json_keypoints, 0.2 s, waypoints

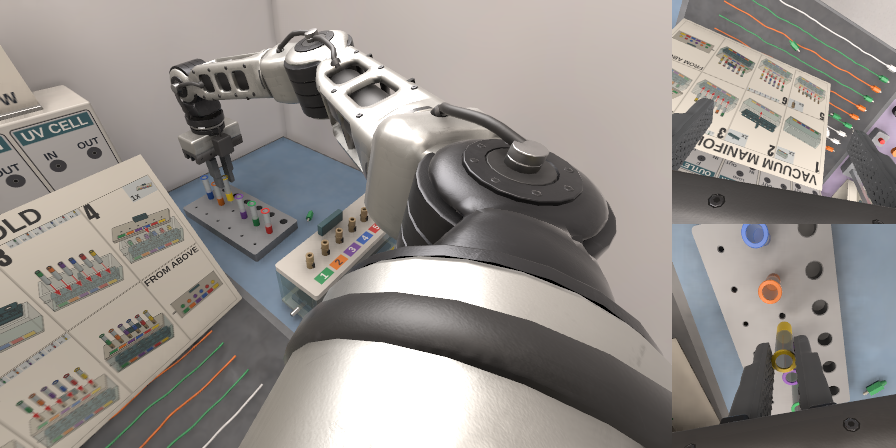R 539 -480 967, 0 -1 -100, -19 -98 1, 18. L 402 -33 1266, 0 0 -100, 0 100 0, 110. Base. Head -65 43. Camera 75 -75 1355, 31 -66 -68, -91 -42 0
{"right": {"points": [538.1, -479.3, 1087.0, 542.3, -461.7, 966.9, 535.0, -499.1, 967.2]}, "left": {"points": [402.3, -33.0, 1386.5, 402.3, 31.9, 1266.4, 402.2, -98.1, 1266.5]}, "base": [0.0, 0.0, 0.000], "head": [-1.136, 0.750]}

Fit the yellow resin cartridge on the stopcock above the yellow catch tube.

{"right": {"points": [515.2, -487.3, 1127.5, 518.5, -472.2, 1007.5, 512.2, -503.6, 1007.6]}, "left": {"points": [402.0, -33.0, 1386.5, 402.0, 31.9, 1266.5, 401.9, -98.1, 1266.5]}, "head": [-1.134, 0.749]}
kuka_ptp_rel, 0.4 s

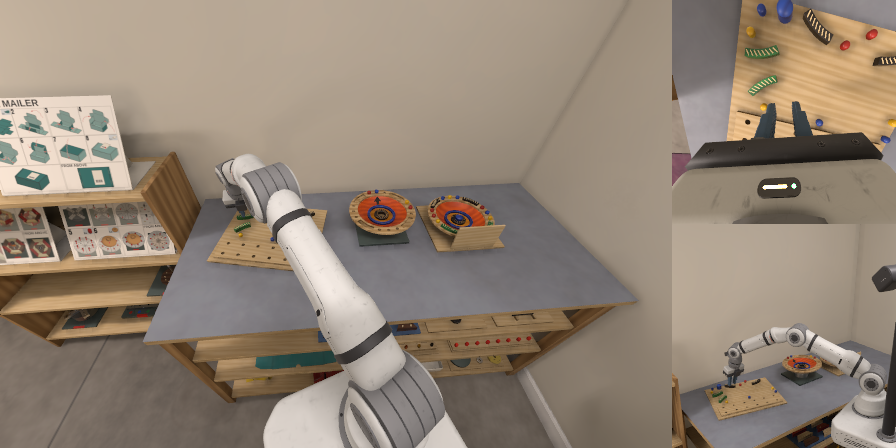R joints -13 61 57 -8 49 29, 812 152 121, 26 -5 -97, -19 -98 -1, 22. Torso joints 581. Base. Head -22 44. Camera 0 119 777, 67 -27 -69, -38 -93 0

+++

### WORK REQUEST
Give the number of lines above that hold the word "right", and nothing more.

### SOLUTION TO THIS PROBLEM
2